Preparation and collaboration go hand in hand

The best way to overcome challenges all comes down to preparation. Carry out site assessments to understand inventory and what kind of assets are connected to the networks, their risks and required connectivity. In many cases, the number of known internet-connected devices inside an industrial framework is only a fraction of the network reality.

Collaboration between IT, security and OT site teams is crucial for the ongoing success of secure industrial operations. Digitalisation provides a chance to standardise security policies and put in place automated asset and network monitoring. This in turn provides better insights into these systems so that organisations are constantly aware of their security and operational risks.
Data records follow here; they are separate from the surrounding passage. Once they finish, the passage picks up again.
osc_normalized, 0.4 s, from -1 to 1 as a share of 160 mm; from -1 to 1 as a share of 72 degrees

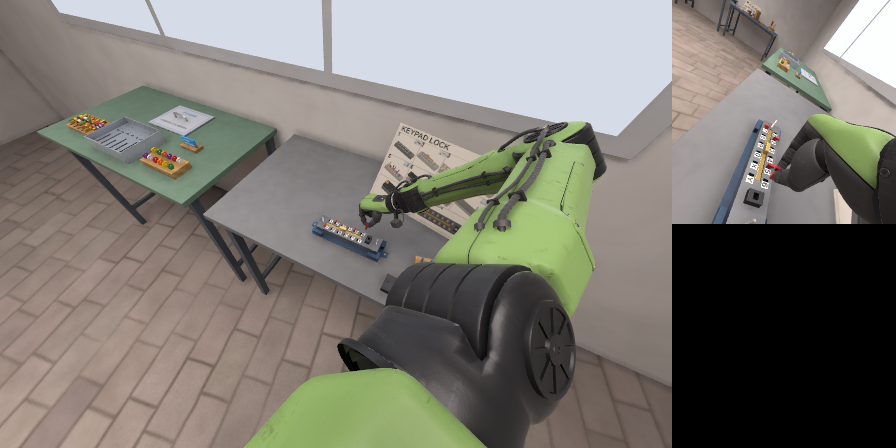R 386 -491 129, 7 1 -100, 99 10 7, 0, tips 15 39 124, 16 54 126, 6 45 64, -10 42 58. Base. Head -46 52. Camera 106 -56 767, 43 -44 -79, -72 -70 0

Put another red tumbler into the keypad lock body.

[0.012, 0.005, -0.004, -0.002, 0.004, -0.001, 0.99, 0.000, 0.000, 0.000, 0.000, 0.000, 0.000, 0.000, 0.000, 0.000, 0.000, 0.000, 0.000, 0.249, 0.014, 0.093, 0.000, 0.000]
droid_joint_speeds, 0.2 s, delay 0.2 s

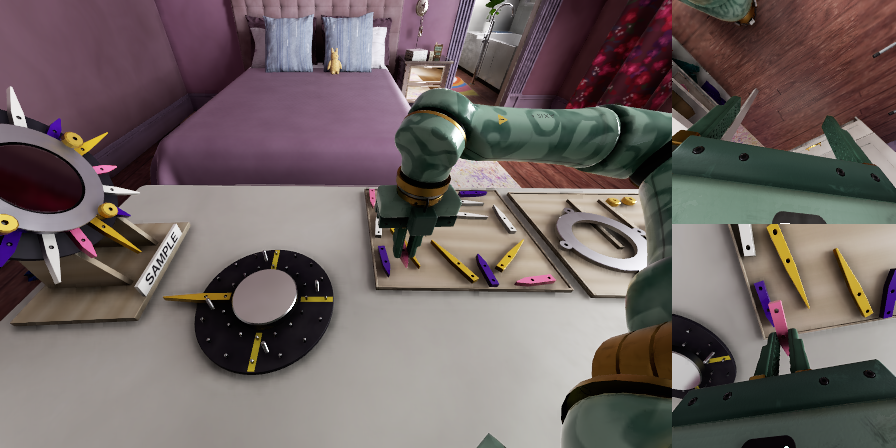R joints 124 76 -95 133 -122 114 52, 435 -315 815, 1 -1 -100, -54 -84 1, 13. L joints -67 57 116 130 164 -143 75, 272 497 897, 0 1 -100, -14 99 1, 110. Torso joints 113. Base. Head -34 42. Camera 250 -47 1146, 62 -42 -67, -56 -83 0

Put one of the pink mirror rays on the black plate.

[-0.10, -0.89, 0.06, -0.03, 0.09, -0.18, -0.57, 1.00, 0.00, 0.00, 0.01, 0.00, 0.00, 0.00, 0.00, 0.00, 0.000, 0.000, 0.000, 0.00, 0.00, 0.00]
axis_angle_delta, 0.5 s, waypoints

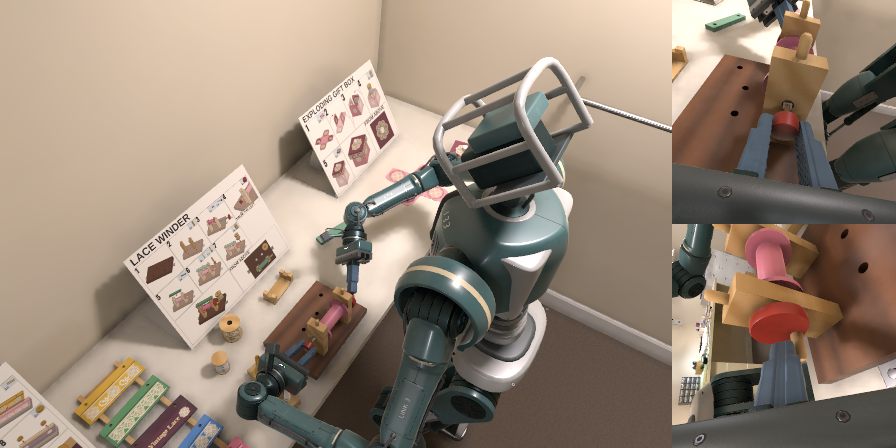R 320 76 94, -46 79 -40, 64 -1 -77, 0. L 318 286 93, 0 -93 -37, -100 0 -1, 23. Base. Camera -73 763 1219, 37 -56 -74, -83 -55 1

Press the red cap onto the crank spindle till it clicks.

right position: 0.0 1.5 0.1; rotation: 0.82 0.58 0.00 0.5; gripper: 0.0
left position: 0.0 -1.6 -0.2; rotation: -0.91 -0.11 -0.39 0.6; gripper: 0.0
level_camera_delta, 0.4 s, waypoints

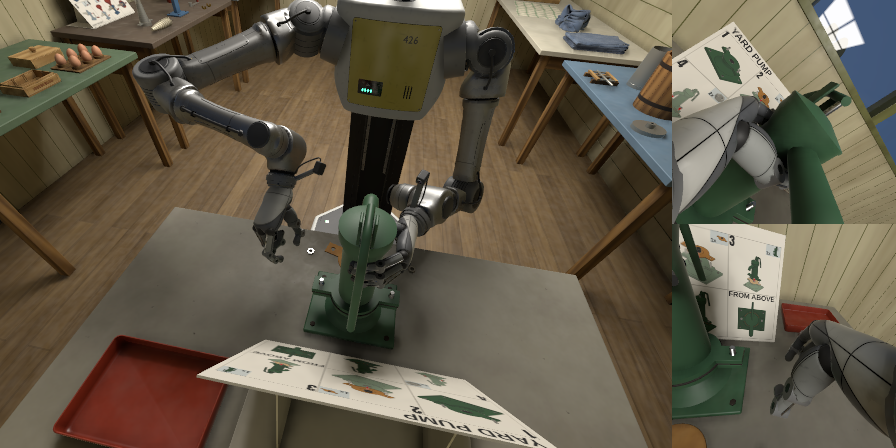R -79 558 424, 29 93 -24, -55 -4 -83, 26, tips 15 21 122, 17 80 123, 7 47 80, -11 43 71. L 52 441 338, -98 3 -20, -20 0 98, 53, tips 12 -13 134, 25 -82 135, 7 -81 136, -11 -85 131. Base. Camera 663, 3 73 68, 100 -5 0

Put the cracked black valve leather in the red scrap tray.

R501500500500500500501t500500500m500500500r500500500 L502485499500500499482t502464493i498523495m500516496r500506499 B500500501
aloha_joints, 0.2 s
This then enables the implementation of risk-based segmentation and least privilege access, so that if any cyber incident occurs the impact will be minimal.

While OT security is gradually improving, there are still security gaps that exist in many organisations. The rapid expansion in the number of connected devices exponentially increases the risk posture for industrial organisations. By connecting OT to IoT and IT devices, vulnerabilities that once were seen as insignificant due to their lack of connectivity are now high targets for bad actors. As dependence on OT and IoT grows across industries, the need to tackle cybersecurity risk, including every connected device, is imperative.